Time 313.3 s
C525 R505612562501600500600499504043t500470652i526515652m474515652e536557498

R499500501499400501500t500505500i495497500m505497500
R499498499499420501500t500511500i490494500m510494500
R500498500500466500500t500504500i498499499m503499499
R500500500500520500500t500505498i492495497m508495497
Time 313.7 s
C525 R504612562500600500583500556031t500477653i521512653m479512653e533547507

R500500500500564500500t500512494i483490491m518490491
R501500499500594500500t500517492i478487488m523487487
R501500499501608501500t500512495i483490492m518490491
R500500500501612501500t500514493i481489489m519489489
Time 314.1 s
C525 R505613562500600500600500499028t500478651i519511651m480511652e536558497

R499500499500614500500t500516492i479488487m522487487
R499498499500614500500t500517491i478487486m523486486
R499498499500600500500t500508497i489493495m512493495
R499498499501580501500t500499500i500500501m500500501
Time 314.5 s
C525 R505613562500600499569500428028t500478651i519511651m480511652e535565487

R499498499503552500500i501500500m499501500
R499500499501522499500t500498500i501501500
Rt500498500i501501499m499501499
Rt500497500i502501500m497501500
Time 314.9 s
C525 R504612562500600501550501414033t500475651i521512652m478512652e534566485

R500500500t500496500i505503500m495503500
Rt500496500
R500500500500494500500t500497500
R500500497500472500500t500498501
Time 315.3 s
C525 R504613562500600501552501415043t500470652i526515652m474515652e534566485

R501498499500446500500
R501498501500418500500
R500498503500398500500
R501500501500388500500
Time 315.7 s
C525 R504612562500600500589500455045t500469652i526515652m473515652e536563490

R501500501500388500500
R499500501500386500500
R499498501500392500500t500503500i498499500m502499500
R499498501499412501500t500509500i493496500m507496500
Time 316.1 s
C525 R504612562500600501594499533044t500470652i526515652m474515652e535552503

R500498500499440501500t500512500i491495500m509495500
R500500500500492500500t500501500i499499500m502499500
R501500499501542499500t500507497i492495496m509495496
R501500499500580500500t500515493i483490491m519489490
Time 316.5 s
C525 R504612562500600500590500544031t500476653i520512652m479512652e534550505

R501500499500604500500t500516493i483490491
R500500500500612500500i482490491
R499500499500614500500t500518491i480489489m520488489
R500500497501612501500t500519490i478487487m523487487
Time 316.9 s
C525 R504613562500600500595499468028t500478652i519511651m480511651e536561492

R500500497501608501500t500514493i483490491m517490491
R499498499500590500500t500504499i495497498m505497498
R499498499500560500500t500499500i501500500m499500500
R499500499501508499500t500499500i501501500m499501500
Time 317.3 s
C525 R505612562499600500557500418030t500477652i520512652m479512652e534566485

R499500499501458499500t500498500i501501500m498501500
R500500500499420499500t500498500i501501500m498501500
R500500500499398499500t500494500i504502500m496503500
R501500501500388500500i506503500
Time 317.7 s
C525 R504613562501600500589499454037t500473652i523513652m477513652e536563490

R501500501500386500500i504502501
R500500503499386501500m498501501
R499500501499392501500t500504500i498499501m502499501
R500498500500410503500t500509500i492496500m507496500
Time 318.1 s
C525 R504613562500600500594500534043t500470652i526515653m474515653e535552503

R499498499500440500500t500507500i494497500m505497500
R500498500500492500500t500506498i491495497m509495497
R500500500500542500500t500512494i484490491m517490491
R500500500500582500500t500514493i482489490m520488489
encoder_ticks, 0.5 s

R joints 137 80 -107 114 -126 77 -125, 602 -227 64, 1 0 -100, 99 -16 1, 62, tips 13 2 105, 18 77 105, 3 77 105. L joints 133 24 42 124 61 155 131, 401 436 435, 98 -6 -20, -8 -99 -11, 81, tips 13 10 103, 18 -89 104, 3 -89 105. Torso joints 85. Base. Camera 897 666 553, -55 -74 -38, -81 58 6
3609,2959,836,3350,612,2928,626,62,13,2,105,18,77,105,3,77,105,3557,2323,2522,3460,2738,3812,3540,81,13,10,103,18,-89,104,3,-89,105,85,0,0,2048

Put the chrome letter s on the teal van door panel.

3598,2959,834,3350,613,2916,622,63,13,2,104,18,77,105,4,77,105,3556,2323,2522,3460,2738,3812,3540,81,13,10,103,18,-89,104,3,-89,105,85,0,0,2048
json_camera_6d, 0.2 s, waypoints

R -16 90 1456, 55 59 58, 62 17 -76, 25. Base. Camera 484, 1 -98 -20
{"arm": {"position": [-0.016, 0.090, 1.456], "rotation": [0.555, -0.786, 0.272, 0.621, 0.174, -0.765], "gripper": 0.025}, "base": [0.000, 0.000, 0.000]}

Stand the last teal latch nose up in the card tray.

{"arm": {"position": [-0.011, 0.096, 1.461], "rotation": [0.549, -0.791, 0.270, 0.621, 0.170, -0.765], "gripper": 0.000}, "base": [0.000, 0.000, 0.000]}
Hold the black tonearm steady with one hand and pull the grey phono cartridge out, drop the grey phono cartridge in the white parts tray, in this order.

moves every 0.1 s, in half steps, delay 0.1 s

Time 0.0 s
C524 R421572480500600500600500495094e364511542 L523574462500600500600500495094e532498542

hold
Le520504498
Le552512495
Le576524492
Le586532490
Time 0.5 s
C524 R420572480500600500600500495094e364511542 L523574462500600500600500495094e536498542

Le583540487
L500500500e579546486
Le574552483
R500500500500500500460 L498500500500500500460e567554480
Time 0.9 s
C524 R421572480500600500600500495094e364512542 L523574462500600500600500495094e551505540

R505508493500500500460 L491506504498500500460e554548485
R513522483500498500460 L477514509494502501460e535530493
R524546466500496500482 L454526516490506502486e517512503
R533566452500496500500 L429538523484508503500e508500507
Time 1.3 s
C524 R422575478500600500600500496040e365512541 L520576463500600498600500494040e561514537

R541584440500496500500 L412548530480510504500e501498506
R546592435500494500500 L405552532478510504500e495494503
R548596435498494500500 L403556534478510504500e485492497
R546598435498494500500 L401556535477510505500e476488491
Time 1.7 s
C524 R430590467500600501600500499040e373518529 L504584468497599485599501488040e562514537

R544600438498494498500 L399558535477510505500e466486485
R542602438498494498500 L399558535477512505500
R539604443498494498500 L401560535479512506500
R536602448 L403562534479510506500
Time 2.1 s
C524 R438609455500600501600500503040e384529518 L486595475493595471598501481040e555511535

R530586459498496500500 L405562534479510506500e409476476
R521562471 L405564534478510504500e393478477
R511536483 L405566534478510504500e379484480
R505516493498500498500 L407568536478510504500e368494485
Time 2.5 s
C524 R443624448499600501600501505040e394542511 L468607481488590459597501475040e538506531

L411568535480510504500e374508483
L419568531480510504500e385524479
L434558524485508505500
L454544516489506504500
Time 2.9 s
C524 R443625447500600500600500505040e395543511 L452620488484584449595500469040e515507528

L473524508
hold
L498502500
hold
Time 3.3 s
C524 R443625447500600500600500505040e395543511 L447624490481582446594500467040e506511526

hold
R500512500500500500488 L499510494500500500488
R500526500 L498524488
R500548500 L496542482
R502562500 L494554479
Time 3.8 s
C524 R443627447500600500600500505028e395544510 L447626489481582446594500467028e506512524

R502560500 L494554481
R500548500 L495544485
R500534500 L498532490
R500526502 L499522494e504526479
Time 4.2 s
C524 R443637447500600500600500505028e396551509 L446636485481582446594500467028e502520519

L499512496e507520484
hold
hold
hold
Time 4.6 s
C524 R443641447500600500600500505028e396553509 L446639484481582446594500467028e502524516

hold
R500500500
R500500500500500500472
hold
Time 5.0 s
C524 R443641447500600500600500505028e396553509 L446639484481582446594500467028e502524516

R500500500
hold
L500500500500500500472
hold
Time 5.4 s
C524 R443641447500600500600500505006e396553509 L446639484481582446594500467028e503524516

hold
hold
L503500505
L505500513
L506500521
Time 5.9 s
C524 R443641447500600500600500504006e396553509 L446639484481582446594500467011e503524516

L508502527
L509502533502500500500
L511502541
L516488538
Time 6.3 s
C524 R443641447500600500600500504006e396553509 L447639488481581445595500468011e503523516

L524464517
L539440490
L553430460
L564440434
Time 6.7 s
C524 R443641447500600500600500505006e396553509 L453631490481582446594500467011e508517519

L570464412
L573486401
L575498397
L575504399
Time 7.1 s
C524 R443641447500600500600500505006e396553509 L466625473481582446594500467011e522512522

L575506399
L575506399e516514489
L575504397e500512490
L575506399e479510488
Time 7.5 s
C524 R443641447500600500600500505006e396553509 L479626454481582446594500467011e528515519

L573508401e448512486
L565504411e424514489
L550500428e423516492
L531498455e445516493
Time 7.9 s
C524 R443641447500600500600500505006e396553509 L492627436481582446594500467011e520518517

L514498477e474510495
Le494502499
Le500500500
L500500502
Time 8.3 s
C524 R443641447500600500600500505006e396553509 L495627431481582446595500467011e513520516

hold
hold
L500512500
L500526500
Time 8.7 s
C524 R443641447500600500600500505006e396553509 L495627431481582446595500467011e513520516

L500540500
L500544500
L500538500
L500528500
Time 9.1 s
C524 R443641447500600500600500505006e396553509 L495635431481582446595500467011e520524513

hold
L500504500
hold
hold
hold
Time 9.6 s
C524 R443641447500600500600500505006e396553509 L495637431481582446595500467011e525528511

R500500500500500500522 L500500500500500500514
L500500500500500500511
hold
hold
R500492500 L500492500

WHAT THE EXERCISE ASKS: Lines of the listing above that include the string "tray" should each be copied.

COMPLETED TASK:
Stand the last teal latch nose up in the card tray.
Hold the black tonearm steady with one hand and pull the grey phono cartridge out, drop the grey phono cartridge in the white parts tray, in this order.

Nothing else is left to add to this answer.